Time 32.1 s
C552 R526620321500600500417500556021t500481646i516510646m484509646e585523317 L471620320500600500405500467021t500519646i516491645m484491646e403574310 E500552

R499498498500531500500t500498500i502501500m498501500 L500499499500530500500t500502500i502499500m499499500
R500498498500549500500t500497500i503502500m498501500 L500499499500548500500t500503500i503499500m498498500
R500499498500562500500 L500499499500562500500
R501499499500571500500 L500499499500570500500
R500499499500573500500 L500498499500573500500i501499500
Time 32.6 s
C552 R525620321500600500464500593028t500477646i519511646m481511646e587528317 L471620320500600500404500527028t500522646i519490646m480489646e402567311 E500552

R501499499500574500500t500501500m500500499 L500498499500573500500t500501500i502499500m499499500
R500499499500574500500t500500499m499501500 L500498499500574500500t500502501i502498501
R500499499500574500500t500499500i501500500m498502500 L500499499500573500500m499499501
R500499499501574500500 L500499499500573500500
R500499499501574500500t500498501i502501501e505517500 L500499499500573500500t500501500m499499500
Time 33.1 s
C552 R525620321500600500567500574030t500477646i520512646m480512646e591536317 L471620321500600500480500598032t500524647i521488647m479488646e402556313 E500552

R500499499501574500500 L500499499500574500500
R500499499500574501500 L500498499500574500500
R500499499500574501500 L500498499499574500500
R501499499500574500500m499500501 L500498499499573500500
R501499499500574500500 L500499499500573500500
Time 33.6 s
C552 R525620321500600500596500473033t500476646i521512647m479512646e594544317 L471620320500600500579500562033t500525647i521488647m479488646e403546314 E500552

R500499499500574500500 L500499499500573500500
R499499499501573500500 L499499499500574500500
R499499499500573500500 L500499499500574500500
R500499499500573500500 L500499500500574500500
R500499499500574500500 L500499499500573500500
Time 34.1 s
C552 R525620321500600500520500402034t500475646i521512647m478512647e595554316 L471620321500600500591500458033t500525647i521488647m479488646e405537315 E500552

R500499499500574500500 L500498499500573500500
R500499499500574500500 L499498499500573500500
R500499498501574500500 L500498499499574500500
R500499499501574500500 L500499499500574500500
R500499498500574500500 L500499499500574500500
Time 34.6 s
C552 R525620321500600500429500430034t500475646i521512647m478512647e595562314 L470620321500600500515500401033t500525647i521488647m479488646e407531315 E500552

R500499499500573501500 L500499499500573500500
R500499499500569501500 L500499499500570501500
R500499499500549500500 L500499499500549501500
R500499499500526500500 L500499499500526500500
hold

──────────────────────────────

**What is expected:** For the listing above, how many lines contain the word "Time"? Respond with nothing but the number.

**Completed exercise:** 6